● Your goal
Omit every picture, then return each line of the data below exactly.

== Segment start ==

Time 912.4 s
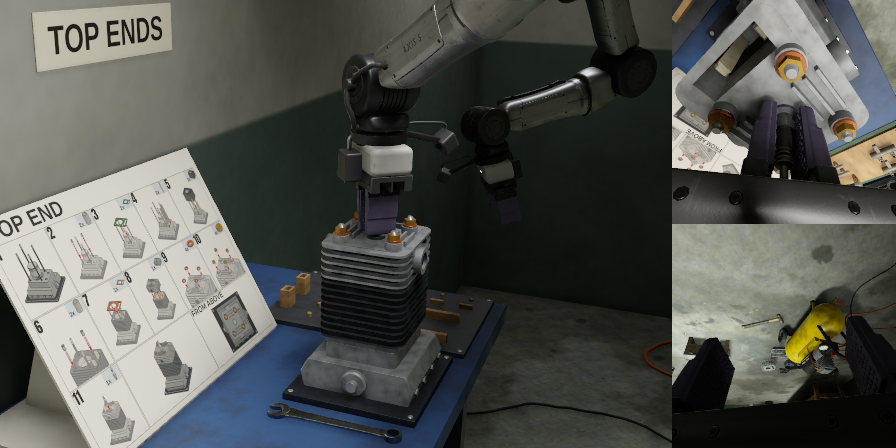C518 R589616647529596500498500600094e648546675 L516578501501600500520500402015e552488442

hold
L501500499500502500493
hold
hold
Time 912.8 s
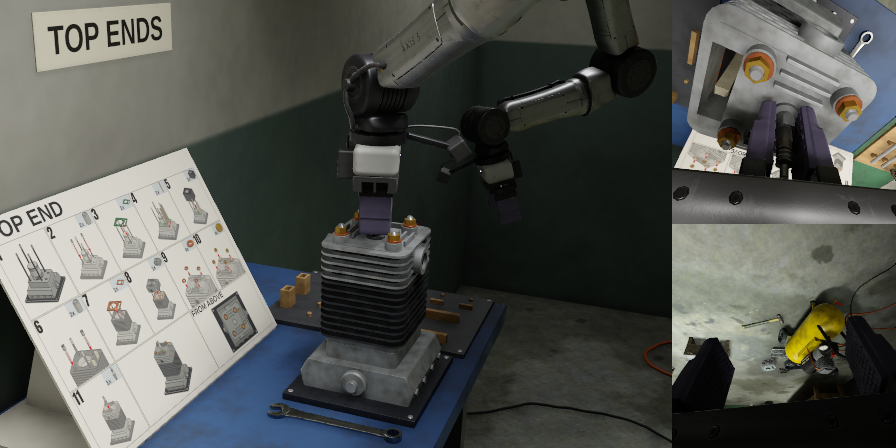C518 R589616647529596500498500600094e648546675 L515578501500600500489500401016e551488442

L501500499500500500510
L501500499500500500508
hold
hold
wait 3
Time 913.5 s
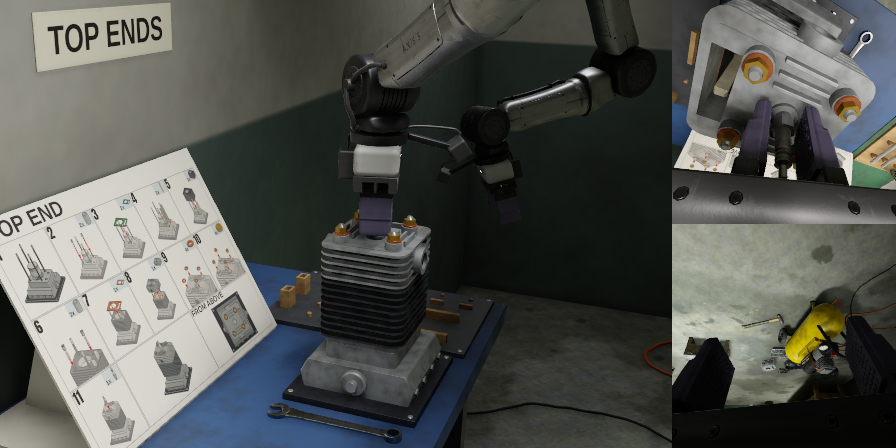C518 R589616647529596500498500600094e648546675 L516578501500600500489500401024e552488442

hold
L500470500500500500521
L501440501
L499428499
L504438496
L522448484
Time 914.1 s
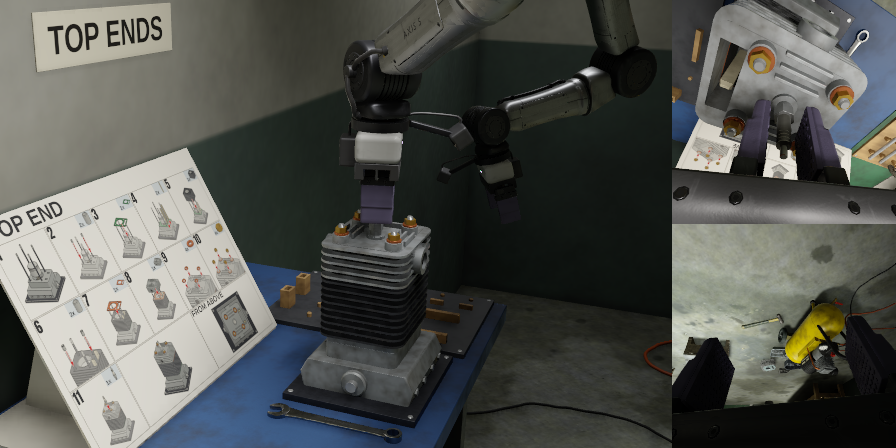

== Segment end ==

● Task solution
Time 912.4 s
C518 R589616647529596500498500600094e648546675 L516578501501600500520500402015e552488442

hold
L501500499500502500493
hold
hold
Time 912.8 s
C518 R589616647529596500498500600094e648546675 L515578501500600500489500401016e551488442

L501500499500500500510
L501500499500500500508
hold
hold
wait 3
Time 913.5 s
C518 R589616647529596500498500600094e648546675 L516578501500600500489500401024e552488442

hold
L500470500500500500521
L501440501
L499428499
L504438496
L522448484
Time 914.1 s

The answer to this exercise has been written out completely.